Nelson B Bolyard wrote:
> Ian G wrote, On 2008-10-20 19:24:
> 
>> There are possibilities.  One is the server-side self-signed certs,
>> which would generally prefer KCM to be useful, so add Petnames.
>> This is ok for small sites, small communities, but valuable there as
>> compromised boxes are a pain.
> 
> The Debian OpenSSL fiasco caused the creation of 3*65536 bad keys of
> each and every conceivable size (e.g., 1024 bit, 1025 bit, 1026 bit ...).
> A file was created that contained all those keys for two popular sizes,
> 1024 bit and 2048 bit, and when compressed, that file is about the size
> of the entire browser download.
> 
> It is widely agreed that, since KCM has no central revocation facility,


KCM is not central, period.  Talking about revocation is a strawman.

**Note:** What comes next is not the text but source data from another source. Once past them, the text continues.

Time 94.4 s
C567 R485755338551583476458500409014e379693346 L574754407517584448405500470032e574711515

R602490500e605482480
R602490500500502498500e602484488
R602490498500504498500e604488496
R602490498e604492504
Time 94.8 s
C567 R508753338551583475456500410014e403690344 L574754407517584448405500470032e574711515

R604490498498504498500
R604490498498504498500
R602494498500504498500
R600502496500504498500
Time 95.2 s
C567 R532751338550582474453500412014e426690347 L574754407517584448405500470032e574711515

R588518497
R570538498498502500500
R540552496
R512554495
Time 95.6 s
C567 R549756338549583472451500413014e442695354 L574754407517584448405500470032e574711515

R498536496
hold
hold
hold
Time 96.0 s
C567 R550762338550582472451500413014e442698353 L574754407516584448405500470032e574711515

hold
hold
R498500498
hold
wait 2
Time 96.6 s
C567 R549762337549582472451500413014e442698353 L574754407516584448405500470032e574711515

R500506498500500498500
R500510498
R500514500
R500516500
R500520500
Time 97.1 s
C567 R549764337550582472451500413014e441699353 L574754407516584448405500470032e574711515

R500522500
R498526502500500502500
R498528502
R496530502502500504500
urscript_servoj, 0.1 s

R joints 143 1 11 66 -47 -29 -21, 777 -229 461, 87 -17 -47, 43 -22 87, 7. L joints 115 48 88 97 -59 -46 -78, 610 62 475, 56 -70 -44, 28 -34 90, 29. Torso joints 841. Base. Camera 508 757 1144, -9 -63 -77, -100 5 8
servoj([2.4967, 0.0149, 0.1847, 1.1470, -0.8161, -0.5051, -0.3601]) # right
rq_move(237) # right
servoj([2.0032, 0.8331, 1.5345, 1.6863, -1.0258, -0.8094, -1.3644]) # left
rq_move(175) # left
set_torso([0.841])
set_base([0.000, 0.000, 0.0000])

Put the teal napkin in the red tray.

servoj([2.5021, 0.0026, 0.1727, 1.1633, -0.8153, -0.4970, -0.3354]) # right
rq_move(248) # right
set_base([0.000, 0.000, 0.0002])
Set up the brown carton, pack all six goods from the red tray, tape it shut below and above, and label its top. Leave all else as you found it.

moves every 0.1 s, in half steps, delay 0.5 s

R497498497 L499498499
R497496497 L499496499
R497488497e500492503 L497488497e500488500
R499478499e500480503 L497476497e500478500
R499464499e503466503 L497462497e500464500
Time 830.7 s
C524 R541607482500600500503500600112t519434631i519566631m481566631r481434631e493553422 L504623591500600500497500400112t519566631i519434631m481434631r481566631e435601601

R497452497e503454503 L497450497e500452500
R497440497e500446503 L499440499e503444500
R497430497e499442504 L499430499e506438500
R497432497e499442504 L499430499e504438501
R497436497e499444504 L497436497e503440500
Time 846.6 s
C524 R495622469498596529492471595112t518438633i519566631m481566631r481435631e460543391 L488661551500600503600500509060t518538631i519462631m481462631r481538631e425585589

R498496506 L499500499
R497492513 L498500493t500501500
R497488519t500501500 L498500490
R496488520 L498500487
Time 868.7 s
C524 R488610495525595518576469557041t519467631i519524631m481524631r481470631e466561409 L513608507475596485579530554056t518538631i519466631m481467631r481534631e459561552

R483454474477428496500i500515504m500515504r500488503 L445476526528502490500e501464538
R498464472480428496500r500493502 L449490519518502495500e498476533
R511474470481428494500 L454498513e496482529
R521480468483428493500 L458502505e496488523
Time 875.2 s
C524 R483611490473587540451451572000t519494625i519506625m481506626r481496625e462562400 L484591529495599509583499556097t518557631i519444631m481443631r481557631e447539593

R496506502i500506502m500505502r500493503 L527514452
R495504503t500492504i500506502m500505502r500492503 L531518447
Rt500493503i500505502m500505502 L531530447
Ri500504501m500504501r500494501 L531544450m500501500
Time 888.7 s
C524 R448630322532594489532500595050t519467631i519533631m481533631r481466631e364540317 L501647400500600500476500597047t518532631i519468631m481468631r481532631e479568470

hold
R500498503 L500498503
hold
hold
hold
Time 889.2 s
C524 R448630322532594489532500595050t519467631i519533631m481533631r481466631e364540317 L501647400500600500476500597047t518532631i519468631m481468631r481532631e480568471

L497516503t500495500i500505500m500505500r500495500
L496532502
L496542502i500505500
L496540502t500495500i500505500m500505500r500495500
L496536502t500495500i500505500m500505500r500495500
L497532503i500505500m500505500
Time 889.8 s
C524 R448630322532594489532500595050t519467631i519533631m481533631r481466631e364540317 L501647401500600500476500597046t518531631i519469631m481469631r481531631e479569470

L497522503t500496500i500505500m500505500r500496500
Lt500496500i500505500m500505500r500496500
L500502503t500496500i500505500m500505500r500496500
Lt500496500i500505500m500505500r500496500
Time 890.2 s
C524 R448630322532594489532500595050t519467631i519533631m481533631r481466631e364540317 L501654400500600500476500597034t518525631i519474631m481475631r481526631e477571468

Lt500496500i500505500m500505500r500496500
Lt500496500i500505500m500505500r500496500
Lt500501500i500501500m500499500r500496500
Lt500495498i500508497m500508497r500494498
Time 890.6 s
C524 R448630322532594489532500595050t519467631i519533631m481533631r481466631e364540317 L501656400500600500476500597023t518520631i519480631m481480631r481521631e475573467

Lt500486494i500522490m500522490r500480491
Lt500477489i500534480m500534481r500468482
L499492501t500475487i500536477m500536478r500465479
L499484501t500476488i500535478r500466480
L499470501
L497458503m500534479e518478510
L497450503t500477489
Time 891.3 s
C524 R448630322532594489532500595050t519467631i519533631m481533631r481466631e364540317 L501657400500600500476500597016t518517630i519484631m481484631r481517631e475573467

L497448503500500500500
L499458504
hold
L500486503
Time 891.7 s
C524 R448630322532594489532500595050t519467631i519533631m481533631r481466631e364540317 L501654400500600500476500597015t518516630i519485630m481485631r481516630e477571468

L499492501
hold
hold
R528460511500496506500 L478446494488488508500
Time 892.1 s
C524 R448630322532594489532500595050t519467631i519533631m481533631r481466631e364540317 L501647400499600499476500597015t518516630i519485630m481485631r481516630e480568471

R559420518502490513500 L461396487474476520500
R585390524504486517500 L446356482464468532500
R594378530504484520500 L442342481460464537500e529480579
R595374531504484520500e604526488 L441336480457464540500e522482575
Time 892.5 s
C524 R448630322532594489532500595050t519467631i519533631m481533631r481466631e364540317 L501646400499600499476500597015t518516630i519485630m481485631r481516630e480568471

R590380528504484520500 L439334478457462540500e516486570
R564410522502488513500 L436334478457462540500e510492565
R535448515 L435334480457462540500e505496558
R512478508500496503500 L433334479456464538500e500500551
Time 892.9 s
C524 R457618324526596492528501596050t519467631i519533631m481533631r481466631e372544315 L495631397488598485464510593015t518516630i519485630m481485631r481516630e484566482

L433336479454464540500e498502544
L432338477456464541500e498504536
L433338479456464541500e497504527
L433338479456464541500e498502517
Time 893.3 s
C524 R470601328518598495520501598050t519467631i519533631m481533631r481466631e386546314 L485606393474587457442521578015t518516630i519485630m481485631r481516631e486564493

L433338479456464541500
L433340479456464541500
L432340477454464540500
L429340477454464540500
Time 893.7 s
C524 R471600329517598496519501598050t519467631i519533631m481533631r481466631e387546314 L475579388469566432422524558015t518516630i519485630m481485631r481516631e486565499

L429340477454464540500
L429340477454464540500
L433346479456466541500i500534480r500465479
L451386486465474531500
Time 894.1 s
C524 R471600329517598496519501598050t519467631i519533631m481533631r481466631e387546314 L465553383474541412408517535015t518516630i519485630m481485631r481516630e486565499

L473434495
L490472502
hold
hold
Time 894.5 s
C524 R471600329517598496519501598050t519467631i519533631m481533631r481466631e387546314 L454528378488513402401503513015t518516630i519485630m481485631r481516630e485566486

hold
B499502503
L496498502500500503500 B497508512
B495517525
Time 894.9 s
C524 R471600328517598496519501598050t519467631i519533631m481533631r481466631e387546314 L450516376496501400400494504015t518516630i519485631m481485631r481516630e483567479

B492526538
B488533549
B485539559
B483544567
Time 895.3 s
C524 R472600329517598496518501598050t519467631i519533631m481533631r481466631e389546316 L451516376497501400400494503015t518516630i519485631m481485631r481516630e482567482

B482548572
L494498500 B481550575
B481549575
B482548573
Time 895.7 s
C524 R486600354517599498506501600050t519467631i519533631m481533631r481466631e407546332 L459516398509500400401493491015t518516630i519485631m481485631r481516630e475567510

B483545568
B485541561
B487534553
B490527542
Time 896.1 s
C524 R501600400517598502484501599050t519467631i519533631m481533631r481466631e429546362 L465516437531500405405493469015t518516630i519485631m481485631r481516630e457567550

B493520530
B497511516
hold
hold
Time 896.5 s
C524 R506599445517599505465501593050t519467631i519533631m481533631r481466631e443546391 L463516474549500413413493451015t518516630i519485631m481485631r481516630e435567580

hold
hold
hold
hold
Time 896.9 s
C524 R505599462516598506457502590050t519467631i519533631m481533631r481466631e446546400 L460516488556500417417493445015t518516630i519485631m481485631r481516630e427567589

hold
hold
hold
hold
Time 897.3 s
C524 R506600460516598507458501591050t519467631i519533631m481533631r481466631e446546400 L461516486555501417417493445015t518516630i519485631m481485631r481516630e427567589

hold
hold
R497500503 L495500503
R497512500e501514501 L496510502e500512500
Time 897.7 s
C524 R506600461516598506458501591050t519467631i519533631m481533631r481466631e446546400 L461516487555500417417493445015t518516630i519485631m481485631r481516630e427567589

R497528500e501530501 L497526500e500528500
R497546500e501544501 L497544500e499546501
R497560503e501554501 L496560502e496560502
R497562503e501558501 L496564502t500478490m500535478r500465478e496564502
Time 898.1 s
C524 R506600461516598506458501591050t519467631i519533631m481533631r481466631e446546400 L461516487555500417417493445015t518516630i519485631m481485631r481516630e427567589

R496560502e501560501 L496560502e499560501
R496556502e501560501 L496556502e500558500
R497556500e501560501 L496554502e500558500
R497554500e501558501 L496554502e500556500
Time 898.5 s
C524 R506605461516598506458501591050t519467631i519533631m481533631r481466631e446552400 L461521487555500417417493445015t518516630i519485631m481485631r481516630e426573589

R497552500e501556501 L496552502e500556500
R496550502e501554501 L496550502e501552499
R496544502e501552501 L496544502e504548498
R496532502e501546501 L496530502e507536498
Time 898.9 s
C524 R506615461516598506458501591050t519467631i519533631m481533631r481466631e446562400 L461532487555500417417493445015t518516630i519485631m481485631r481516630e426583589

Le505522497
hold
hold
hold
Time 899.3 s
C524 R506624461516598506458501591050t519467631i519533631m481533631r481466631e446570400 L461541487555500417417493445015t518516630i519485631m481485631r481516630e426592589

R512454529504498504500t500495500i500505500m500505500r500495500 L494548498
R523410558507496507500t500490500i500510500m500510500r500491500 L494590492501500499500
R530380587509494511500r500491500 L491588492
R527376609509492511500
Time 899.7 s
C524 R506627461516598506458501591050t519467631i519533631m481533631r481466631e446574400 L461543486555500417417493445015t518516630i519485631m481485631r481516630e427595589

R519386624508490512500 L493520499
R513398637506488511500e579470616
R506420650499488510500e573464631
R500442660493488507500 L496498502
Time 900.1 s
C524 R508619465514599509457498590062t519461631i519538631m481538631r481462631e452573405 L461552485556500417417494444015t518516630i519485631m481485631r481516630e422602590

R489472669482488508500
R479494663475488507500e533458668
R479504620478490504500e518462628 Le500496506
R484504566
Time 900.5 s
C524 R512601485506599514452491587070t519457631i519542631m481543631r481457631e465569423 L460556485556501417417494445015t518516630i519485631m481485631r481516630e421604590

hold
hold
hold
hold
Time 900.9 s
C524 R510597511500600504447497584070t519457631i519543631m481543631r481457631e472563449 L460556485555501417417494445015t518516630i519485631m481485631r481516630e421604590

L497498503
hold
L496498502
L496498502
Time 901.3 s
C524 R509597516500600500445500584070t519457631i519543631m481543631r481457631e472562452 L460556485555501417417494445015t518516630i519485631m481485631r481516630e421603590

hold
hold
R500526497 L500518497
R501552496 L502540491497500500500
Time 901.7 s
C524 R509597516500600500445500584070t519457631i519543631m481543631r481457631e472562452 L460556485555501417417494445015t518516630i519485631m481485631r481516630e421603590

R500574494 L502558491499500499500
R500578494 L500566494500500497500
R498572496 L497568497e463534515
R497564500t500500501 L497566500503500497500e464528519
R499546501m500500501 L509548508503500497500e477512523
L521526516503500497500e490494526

> the only way to effectively handle revocation is for individual KCM
> clients and servers, which is to say, users, to download those enormous
> files of bad keys, and check their sets of trusted keys against those
> files.  Tools for doing that are available to SSH users now.  Users who
> don't do that, who don't download and use those enormous compromised key
> lists (CKLs) and their checking programs, will be forever vulnerable to
> those compromised keys.


What's your point?  Sounds to me like most of the last 1000 security
bugs.  Patch it, or remain vulnerable?

It seems like you are searching for any reason to stick that stake
in the heart of KCM.  Problem is, it has to be an honest stake;  the
concept doesn't care if you don't like it.


> Further, new KCM keys should be tested against those files before being
> added to the user's trusted list.  This has given rise to the proposal
> to add code to do that to the browser.  But the prospect of adding such
> enormous CKLs to browser downloads seems to be unacceptable to nearly
> everyone in Mozilla land.


What has this got to do with KCM?  Is KCM being used to create keys
now?  Or are you saying that the KCM module has to now test all the
PKI keys too?


> I think that says that KCM really must be
> relegated to the uses that really don't care about MITM, not even in the
> least tiny little bit.


Nelson, you sound really bitter about this.  SSH has protected
people for a decade or more.  If you can't see why that is, well,
perhaps you can at least see that people are not abandoning it, and
it will be protecting for another decade.


> Personally, I have no such uses.  I have no need for encryption that is
> vulnerable to MITM, but evidently lots of people think they do.


If your choice is to pay that cost, yourself, that's fine.  Just be
careful that you are not one of the ones who dictate to others how
much they will pay for your choices.